On the other hand, he’s a big fan of the Biden administration. “I think they are doing a great job. They may be making mistakes, but they are confronting some key challenges that have not been confronted for at least five administrations before them — climate, globalisation, workers. Are they doing the right things on all fronts? I don’t know. I think they are taking a big gamble on China, because it’s a very aggressive approach, but probably in their shoes I might have done the same thing.”

On climate change, he believes they may simply have found an imperfect but “politically feasible” solution in the Inflation Reduction Act, which subsidises the green transition in ways that many other nations, including some in Europe, find problematic. “There is no silver bullet,” says the professor. “I don’t know what to do, but there are two levels — one is aspirations, the other one is levers.” On the former, at least, he feels that this White House is on the right path.

Biden is the most pro-worker president since Franklin D Roosevelt, something that Acemoglu supports, particularly at a time when technologies such as automation and artificial intelligence (AI) threaten jobs much higher up the food chain than ever before. He believes we need a stronger labour relations movement in the US — “We need to create an environment in which workers have a voice” — though not necessarily the current union structure. He prefers a Germanic model in which the public and private sectors and labour work together, rather than the US’s more fractious company-by-company organising model.

“I think the skills of a carpenter or a gardener or an electrician or a writer, those are just the greatest achievements of humanity, and I think we should try to elevate those skills and elevate those contributions,” he says. “Technology could do that, but that means to use technology not to replace these people, not to automate those tasks, but to increase their productivity by giving them better tools, better information and better organisation.” 

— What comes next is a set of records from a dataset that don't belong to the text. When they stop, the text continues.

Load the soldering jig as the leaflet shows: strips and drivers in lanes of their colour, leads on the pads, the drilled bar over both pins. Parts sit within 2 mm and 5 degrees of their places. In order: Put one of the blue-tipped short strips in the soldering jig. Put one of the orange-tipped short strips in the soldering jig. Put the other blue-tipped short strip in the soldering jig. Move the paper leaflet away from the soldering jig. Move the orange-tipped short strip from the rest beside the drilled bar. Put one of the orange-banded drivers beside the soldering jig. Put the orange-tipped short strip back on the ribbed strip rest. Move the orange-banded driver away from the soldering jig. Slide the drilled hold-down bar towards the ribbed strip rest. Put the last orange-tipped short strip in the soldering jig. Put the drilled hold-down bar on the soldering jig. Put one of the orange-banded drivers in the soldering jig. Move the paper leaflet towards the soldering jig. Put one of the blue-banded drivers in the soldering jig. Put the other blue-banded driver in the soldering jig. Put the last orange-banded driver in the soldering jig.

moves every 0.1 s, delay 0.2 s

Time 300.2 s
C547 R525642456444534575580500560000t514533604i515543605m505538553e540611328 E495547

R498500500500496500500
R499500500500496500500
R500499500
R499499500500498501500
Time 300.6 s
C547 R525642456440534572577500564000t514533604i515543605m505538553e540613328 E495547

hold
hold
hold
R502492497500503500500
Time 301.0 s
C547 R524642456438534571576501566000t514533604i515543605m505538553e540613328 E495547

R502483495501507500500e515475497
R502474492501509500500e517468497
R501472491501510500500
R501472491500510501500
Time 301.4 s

He imagines a day when teachers could use AI to create individual lesson plans for every student, or nurses might be able to take on much greater roles in, for example, diagnosing diseases. “Why is it that nurses cannot prescribe medications? Why must everything go through this very hierarchical approach where you have to call a doctor [to do that]?” As it is today, the people who spend the most time with patients — nurses, not doctors — are those who are paid and valued the least. Using technology to empower such workers would raise overall productivity and quality of care while also raising wages.

Upskilling is also, in his mind, crucial to the future of democracy. “We have to be able to empower and increase capabilities among a diverse group of workers” — including those left behind by several decades of technology-driven worker displacement, the kind of people prone to the “deaths of despair” that economists Angus Deaton and Anne Case have written about. Like many educated coastal elites, Acemoglu admits that he didn’t take Donald Trump seriously at first. “I stopped listening to the news throughout the entire 2016 election year because I was convinced he would go away.”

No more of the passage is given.